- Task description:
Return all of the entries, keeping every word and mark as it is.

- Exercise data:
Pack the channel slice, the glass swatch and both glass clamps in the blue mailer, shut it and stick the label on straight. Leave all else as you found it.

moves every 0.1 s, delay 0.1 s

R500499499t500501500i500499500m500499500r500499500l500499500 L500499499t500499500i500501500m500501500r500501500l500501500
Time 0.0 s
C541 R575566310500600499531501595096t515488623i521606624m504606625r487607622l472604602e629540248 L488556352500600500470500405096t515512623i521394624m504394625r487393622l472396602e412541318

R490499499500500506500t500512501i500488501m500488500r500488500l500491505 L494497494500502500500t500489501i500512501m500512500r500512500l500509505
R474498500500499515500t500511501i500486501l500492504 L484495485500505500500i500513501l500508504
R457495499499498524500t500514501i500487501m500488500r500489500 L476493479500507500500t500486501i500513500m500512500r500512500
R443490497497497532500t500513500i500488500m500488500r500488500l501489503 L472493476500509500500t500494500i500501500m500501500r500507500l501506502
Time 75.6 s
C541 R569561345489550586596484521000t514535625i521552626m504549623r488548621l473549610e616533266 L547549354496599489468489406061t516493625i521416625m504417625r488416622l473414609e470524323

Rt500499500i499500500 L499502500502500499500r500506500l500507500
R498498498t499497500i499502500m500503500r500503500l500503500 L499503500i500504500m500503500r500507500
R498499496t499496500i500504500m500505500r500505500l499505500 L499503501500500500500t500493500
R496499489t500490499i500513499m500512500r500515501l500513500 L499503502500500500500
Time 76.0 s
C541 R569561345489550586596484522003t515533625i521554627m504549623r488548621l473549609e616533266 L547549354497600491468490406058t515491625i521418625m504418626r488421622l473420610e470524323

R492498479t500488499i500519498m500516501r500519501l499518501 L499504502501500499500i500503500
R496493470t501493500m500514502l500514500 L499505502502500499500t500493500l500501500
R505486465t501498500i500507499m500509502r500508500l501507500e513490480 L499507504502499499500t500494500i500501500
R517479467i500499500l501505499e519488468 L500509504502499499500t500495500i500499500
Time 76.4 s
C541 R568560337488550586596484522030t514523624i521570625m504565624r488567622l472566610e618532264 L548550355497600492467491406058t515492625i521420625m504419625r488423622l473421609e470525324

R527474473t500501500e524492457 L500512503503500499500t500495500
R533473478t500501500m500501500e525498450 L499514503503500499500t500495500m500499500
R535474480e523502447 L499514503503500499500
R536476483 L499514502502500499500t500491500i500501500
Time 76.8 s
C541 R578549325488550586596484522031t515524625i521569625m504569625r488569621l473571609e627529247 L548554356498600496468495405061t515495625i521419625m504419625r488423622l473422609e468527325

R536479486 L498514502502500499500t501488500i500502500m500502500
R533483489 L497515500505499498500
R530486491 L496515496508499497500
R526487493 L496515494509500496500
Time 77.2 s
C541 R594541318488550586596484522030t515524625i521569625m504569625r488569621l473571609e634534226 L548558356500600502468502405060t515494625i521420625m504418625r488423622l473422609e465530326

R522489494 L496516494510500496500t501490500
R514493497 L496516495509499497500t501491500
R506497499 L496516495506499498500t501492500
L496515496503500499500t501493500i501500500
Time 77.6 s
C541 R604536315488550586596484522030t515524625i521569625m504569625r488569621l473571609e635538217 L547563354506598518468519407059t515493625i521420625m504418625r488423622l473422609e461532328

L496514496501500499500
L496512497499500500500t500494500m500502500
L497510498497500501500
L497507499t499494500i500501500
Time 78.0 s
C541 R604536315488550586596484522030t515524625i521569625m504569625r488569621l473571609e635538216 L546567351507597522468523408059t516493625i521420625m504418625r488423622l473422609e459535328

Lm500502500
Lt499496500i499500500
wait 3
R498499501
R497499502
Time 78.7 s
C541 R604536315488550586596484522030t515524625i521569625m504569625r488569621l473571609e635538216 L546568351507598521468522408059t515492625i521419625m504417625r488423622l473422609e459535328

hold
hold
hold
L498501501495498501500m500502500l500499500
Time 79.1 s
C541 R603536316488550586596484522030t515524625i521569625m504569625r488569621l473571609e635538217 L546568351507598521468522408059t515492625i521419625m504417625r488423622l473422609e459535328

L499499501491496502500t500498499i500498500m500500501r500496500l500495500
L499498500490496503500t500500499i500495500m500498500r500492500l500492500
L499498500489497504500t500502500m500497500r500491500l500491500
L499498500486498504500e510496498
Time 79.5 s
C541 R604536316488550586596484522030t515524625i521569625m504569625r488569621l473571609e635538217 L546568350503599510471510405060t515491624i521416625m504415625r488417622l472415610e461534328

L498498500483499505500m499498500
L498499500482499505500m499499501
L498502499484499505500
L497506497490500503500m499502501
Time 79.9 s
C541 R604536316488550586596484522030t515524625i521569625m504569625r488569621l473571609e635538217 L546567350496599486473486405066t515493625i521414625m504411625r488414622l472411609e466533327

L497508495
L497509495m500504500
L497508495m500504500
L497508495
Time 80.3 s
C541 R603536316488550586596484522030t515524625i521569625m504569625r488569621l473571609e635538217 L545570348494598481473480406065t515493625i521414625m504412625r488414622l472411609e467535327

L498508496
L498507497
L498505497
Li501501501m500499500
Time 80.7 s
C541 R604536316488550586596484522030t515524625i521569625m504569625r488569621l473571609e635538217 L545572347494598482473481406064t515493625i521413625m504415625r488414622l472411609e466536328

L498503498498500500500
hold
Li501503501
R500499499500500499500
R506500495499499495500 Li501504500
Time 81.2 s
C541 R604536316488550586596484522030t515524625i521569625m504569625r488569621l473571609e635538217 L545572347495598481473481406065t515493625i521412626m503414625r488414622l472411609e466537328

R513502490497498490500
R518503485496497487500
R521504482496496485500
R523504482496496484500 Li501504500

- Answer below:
Pack the channel slice, the glass swatch and both glass clamps in the blue mailer, shut it and stick the label on straight. Leave all else as you found it.

moves every 0.1 s, delay 0.1 s

R500499499t500501500i500499500m500499500r500499500l500499500 L500499499t500499500i500501500m500501500r500501500l500501500
Time 0.0 s
C541 R575566310500600499531501595096t515488623i521606624m504606625r487607622l472604602e629540248 L488556352500600500470500405096t515512623i521394624m504394625r487393622l472396602e412541318

R490499499500500506500t500512501i500488501m500488500r500488500l500491505 L494497494500502500500t500489501i500512501m500512500r500512500l500509505
R474498500500499515500t500511501i500486501l500492504 L484495485500505500500i500513501l500508504
R457495499499498524500t500514501i500487501m500488500r500489500 L476493479500507500500t500486501i500513500m500512500r500512500
R443490497497497532500t500513500i500488500m500488500r500488500l501489503 L472493476500509500500t500494500i500501500m500501500r500507500l501506502
Time 75.6 s
C541 R569561345489550586596484521000t514535625i521552626m504549623r488548621l473549610e616533266 L547549354496599489468489406061t516493625i521416625m504417625r488416622l473414609e470524323

Rt500499500i499500500 L499502500502500499500r500506500l500507500
R498498498t499497500i499502500m500503500r500503500l500503500 L499503500i500504500m500503500r500507500
R498499496t499496500i500504500m500505500r500505500l499505500 L499503501500500500500t500493500
R496499489t500490499i500513499m500512500r500515501l500513500 L499503502500500500500
Time 76.0 s
C541 R569561345489550586596484522003t515533625i521554627m504549623r488548621l473549609e616533266 L547549354497600491468490406058t515491625i521418625m504418626r488421622l473420610e470524323

R492498479t500488499i500519498m500516501r500519501l499518501 L499504502501500499500i500503500
R496493470t501493500m500514502l500514500 L499505502502500499500t500493500l500501500
R505486465t501498500i500507499m500509502r500508500l501507500e513490480 L499507504502499499500t500494500i500501500
R517479467i500499500l501505499e519488468 L500509504502499499500t500495500i500499500
Time 76.4 s
C541 R568560337488550586596484522030t514523624i521570625m504565624r488567622l472566610e618532264 L548550355497600492467491406058t515492625i521420625m504419625r488423622l473421609e470525324

R527474473t500501500e524492457 L500512503503500499500t500495500
R533473478t500501500m500501500e525498450 L499514503503500499500t500495500m500499500
R535474480e523502447 L499514503503500499500
R536476483 L499514502502500499500t500491500i500501500
Time 76.8 s
C541 R578549325488550586596484522031t515524625i521569625m504569625r488569621l473571609e627529247 L548554356498600496468495405061t515495625i521419625m504419625r488423622l473422609e468527325

R536479486 L498514502502500499500t501488500i500502500m500502500
R533483489 L497515500505499498500
R530486491 L496515496508499497500
R526487493 L496515494509500496500
Time 77.2 s
C541 R594541318488550586596484522030t515524625i521569625m504569625r488569621l473571609e634534226 L548558356500600502468502405060t515494625i521420625m504418625r488423622l473422609e465530326

R522489494 L496516494510500496500t501490500
R514493497 L496516495509499497500t501491500
R506497499 L496516495506499498500t501492500
L496515496503500499500t501493500i501500500
Time 77.6 s
C541 R604536315488550586596484522030t515524625i521569625m504569625r488569621l473571609e635538217 L547563354506598518468519407059t515493625i521420625m504418625r488423622l473422609e461532328

L496514496501500499500
L496512497499500500500t500494500m500502500
L497510498497500501500
L497507499t499494500i500501500
Time 78.0 s
C541 R604536315488550586596484522030t515524625i521569625m504569625r488569621l473571609e635538216 L546567351507597522468523408059t516493625i521420625m504418625r488423622l473422609e459535328

Lm500502500
Lt499496500i499500500
wait 3
R498499501
R497499502
Time 78.7 s
C541 R604536315488550586596484522030t515524625i521569625m504569625r488569621l473571609e635538216 L546568351507598521468522408059t515492625i521419625m504417625r488423622l473422609e459535328

hold
hold
hold
L498501501495498501500m500502500l500499500
Time 79.1 s
C541 R603536316488550586596484522030t515524625i521569625m504569625r488569621l473571609e635538217 L546568351507598521468522408059t515492625i521419625m504417625r488423622l473422609e459535328

L499499501491496502500t500498499i500498500m500500501r500496500l500495500
L499498500490496503500t500500499i500495500m500498500r500492500l500492500
L499498500489497504500t500502500m500497500r500491500l500491500
L499498500486498504500e510496498
Time 79.5 s
C541 R604536316488550586596484522030t515524625i521569625m504569625r488569621l473571609e635538217 L546568350503599510471510405060t515491624i521416625m504415625r488417622l472415610e461534328

L498498500483499505500m499498500
L498499500482499505500m499499501
L498502499484499505500
L497506497490500503500m499502501
Time 79.9 s
C541 R604536316488550586596484522030t515524625i521569625m504569625r488569621l473571609e635538217 L546567350496599486473486405066t515493625i521414625m504411625r488414622l472411609e466533327

L497508495
L497509495m500504500
L497508495m500504500
L497508495
Time 80.3 s
C541 R603536316488550586596484522030t515524625i521569625m504569625r488569621l473571609e635538217 L545570348494598481473480406065t515493625i521414625m504412625r488414622l472411609e467535327

L498508496
L498507497
L498505497
Li501501501m500499500
Time 80.7 s
C541 R604536316488550586596484522030t515524625i521569625m504569625r488569621l473571609e635538217 L545572347494598482473481406064t515493625i521413625m504415625r488414622l472411609e466536328

L498503498498500500500
hold
Li501503501
R500499499500500499500
R506500495499499495500 Li501504500
Time 81.2 s
C541 R604536316488550586596484522030t515524625i521569625m504569625r488569621l473571609e635538217 L545572347495598481473481406065t515493625i521412626m503414625r488414622l472411609e466537328

R513502490497498490500
R518503485496497487500
R521504482496496485500
R523504482496496484500 Li501504500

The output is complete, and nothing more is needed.